白色念珠菌
伊曲康唑
白色体
药物重新定位
药理学
伏立康唑
微生物学
生物
联合疗法
抗真菌药
抗药性
两性霉素B
药品
医学
抗真菌
作者
Tianyu Chen,Jing Yao,K Quan,Jingchen Xu,Xudong Hang,Qian Tong,Genyan Liu,Peipei Luo,Liping Zeng,Ganzhu Feng,Hongkai Bi
摘要
Opportunistic fungal infections, particularly caused by Candida albicans, remain a common cause of high morbidity and mortality in immunocompromised patients. The escalating prevalence of antifungal drug resistance necessitates the immediate exploration of alternative treatment strategies to combat these life-threatening fungal diseases. In this study, we investigated the antifungal efficacy of firsocostat, a human acetyl-CoA carboxylase (ACC) inhibitor, against C. albicans. Firsocostat alone displayed moderate antifungal activity, while combining it with voriconazole, itraconazole, or amphotericin B exhibited synergistic effects across almost all drug-sensitive and drug-resistant C. albicans strains tested.

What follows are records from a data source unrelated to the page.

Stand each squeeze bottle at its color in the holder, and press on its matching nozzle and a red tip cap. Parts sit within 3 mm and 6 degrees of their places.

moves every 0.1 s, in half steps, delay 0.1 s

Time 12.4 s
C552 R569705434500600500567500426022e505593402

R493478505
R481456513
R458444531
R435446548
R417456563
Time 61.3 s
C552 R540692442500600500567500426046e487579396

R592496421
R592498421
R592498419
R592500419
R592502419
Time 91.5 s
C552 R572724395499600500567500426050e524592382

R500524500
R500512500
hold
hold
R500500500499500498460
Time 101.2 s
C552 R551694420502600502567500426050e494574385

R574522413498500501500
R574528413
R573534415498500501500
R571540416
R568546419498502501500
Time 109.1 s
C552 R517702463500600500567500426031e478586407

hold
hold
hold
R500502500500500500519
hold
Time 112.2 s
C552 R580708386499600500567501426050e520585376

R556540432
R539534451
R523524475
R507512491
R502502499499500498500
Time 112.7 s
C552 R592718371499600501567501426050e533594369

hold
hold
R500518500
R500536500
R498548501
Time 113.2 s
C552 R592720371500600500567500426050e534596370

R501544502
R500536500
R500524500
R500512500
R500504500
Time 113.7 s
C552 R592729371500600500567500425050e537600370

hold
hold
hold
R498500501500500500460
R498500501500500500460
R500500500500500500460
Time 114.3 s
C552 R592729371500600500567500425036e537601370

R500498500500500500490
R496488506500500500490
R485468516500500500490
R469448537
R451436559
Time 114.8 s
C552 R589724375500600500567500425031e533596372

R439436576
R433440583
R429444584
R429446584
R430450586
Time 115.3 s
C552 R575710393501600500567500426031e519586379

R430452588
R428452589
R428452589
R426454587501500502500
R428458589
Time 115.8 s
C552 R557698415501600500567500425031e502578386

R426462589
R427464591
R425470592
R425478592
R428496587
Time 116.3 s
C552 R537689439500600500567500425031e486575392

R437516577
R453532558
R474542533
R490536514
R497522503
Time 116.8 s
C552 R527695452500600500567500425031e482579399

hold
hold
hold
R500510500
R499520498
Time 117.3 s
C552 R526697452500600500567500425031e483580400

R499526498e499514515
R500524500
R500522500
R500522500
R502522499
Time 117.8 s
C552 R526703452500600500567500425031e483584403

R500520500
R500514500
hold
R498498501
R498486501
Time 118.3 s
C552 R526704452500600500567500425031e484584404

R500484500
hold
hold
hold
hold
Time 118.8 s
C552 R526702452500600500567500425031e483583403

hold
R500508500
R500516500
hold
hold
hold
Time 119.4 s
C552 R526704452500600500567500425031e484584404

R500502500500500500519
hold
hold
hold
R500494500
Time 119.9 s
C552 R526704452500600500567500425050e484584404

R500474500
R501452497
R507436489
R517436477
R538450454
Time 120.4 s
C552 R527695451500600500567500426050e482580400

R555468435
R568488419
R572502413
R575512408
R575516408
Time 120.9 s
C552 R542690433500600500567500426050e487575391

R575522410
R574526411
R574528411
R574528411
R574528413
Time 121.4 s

These observed synergies were further validated in two mouse models of oropharyngeal and systemic candidiasis, where the combination therapies demonstrated superior fungicidal effects compared to monotherapy. Moreover, firsocostat was shown to directly bind to C. albicans ACC and inhibit its enzymatic activity. Sequencing spontaneous firsocostat-resistant mutants revealed mutations mapping to C. albicans ACC, confirming that firsocostat has retained its target in C. albicans. Overall, our findings suggest that repurposing firsocostat, either alone or in combination with other antifungal agents, holds promising potential in the development of antifungal drugs and the treatment of candidiasis.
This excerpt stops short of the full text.